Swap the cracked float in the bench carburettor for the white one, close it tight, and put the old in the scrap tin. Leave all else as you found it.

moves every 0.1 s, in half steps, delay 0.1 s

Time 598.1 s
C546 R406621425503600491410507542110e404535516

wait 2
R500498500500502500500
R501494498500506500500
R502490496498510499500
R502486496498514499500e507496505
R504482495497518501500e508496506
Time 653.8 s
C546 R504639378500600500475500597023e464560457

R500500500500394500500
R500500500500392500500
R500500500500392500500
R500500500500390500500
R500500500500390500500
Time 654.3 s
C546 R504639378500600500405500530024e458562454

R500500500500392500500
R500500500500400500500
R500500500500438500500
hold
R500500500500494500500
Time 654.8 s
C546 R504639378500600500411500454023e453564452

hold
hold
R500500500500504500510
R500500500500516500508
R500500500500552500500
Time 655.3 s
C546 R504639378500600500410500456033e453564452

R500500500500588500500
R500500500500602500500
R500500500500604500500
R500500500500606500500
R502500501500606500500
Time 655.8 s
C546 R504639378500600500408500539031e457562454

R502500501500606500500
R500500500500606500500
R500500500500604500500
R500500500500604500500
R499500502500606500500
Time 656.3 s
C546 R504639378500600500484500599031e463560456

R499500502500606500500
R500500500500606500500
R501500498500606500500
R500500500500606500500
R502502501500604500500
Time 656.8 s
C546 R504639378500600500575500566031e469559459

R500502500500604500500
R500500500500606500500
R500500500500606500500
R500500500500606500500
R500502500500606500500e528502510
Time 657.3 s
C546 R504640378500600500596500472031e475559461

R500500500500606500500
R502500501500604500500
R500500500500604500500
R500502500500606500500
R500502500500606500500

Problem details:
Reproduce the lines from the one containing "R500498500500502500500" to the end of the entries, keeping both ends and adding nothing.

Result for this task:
R500498500500502500500
R501494498500506500500
R502490496498510499500
R502486496498514499500e507496505
R504482495497518501500e508496506
Time 653.8 s
C546 R504639378500600500475500597023e464560457

R500500500500394500500
R500500500500392500500
R500500500500392500500
R500500500500390500500
R500500500500390500500
Time 654.3 s
C546 R504639378500600500405500530024e458562454

R500500500500392500500
R500500500500400500500
R500500500500438500500
hold
R500500500500494500500
Time 654.8 s
C546 R504639378500600500411500454023e453564452

hold
hold
R500500500500504500510
R500500500500516500508
R500500500500552500500
Time 655.3 s
C546 R504639378500600500410500456033e453564452

R500500500500588500500
R500500500500602500500
R500500500500604500500
R500500500500606500500
R502500501500606500500
Time 655.8 s
C546 R504639378500600500408500539031e457562454

R502500501500606500500
R500500500500606500500
R500500500500604500500
R500500500500604500500
R499500502500606500500
Time 656.3 s
C546 R504639378500600500484500599031e463560456

R499500502500606500500
R500500500500606500500
R501500498500606500500
R500500500500606500500
R502502501500604500500
Time 656.8 s
C546 R504639378500600500575500566031e469559459

R500502500500604500500
R500500500500606500500
R500500500500606500500
R500500500500606500500
R500502500500606500500e528502510
Time 657.3 s
C546 R504640378500600500596500472031e475559461

R500500500500606500500
R502500501500604500500
R500500500500604500500
R500502500500606500500
R500502500500606500500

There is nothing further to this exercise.